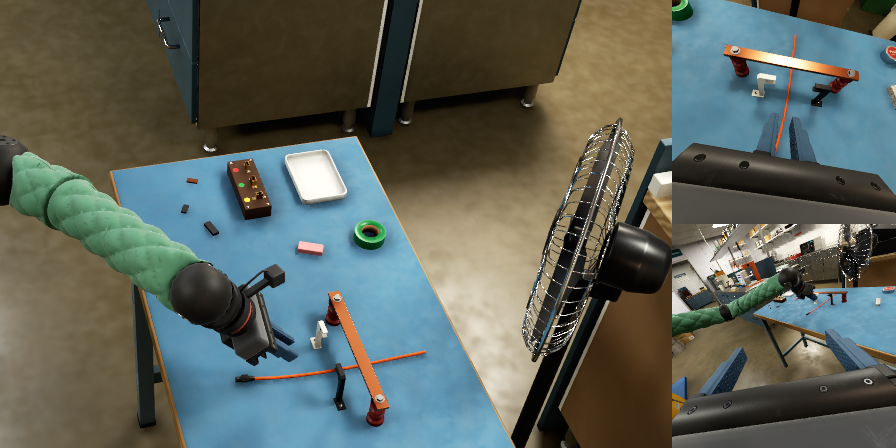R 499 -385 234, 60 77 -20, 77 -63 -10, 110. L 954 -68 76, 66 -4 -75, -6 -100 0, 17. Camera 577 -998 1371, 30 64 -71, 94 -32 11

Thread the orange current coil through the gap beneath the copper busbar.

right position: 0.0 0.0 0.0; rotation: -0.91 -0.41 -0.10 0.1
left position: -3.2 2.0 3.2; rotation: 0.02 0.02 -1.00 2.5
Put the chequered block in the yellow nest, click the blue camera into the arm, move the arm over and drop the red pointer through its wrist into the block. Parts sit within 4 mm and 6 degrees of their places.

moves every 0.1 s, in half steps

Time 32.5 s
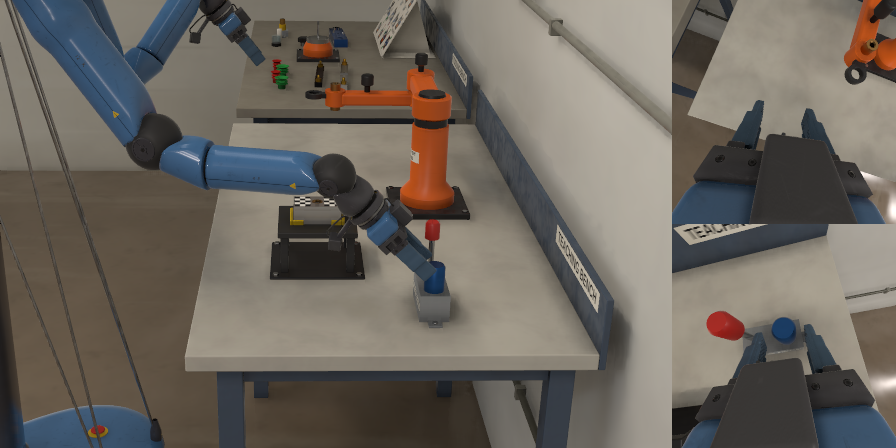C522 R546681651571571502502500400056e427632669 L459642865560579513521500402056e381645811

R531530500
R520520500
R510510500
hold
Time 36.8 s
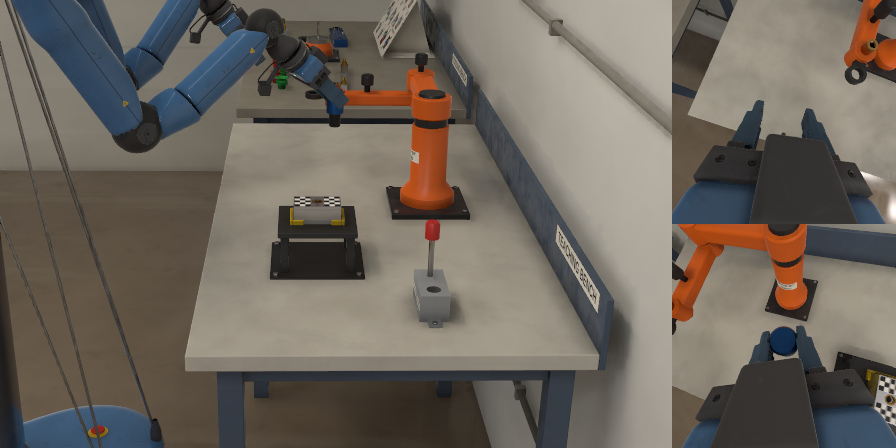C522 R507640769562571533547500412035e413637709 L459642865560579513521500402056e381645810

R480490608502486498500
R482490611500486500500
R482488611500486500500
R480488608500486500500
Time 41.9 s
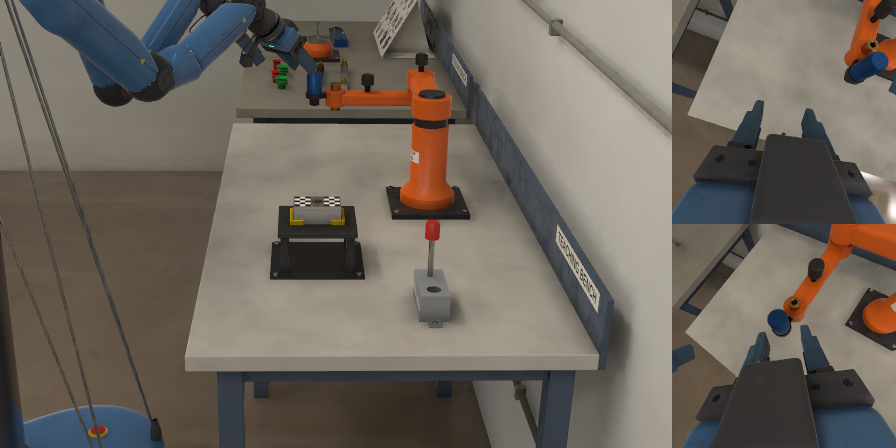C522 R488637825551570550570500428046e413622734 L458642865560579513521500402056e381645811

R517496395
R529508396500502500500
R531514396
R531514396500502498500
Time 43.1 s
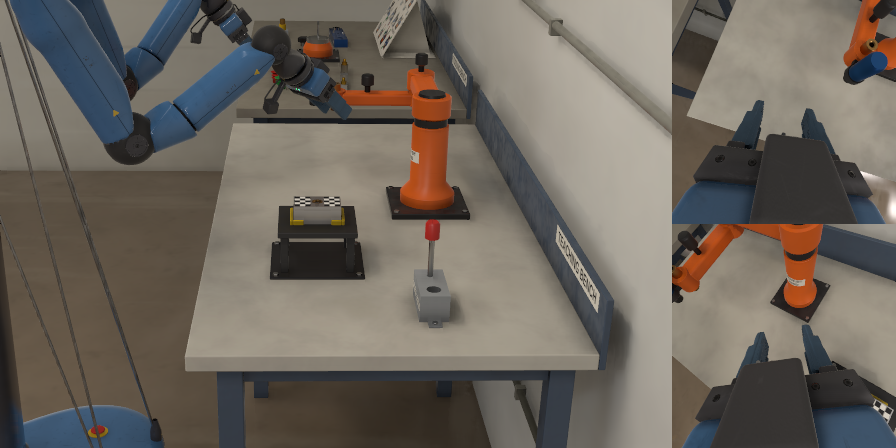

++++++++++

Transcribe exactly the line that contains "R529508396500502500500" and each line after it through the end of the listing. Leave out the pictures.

R529508396500502500500
R531514396
R531514396500502498500
Time 43.1 s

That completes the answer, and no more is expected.